The gem referred to was no other than our friend Gillie White. That hilarious youth, although regenerated outwardly as regards blue cloth and buttons, had not by any means changed his spirit since fortune began to smile on him. Finding that his mistress, being engaged with her dark-eyed friend, did not require his services, and observing that his patron, Captain Wopper, held intercourse with the guide—in broken English, because he, the guide, also spoke broken English—that Lawrence and the Professor seemed capable of entertaining each other, that Lewis and the artist, although dreadfully jealous of each other, were fain to hold social intercourse, the ladies being inseparable, and that he, Gillie, was therefore left to entertain himself he set about amusing himself to the best of his power by keeping well in rear of the party and scrambling up dangerous precipices, throwing stones at little birds, charging shrubs and stabbing the earth with Emma’s alpenstock, immolating snails, rolling rocks down precipitous parts of the hill, and otherwise exhibiting a tendency to sport with Nature—all of which he did to music whistled by himself, and in happy forgetfulness of everything save the business in hand. He was engaged in some apparently difficult piece of fancy work, involving large boulders, when Lewis drew attention to him.
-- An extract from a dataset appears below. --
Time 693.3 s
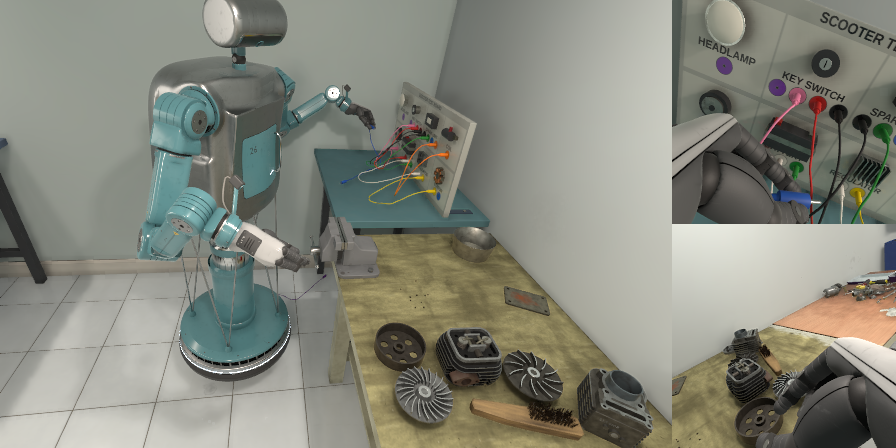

“What can the imp be up to?” he said.
“Most likely worrying some poor reptile to death,” said the artist, removing his conical wideawake and fanning himself therewith. (Mr Slingsby was very warm, his slender frame not being equal to his indomitable spirit.)
“I think he is trying to break your alpenstock, Emma,” observed Lewis.
There seemed to be truth in this, for Gillie, having fixed the staff as a lever, was pulling at it with all his might. The projection of rock on which he stood, and which overhung the zigzag road, was partially concealed by bushes, so that the precise intention of his efforts could not be discovered.
At that moment Antoine, the guide, turned to see what detained the party, and instantly uttered a loud shout of alarm as he ran back to them.
The warning or remonstrance came too late. Gillie had loosened an enormous rock which had been on the point of falling, and with a throb of exultation, which found vent in a suppressed squeal, he hurled a mass, something about the size and weight of a cart of coals, down the precipice.
But the current of Gillie’s feelings was rudely changed when a shriek from the ladies, and something between a roar and a yell from the gentlemen, told that they had observed a man with a mule, who, in ascending from the valley, had reached a spot which lay in the direct line of the miniature avalanche; and when the muleteer, also observing the missile, added a hideous howl to the chorus, the poor urchin shrank back appalled. The rock struck the track directly behind the mule with a force which, had it been expended only six inches more to the right, would have driven that creature’s hind legs into the earth as if they had been tenpenny nails; it then bounded clear over the next turning of the track, crashed madly through several bushes, overturned five or six trees, knocked into atoms a sister rock which had taken the same leap some ages before, and finally, leaving behind it a grand tail of dust and débris, rolled to its rest upon the plain.
At the first symptom of the danger, Captain Wopper had rushed towards the culprit.
“Rascal!” he growled between his teeth, as he seized Gillie by the nape of the neck, lifted him almost off his legs, and shook him, “d’ee see what you’ve done?”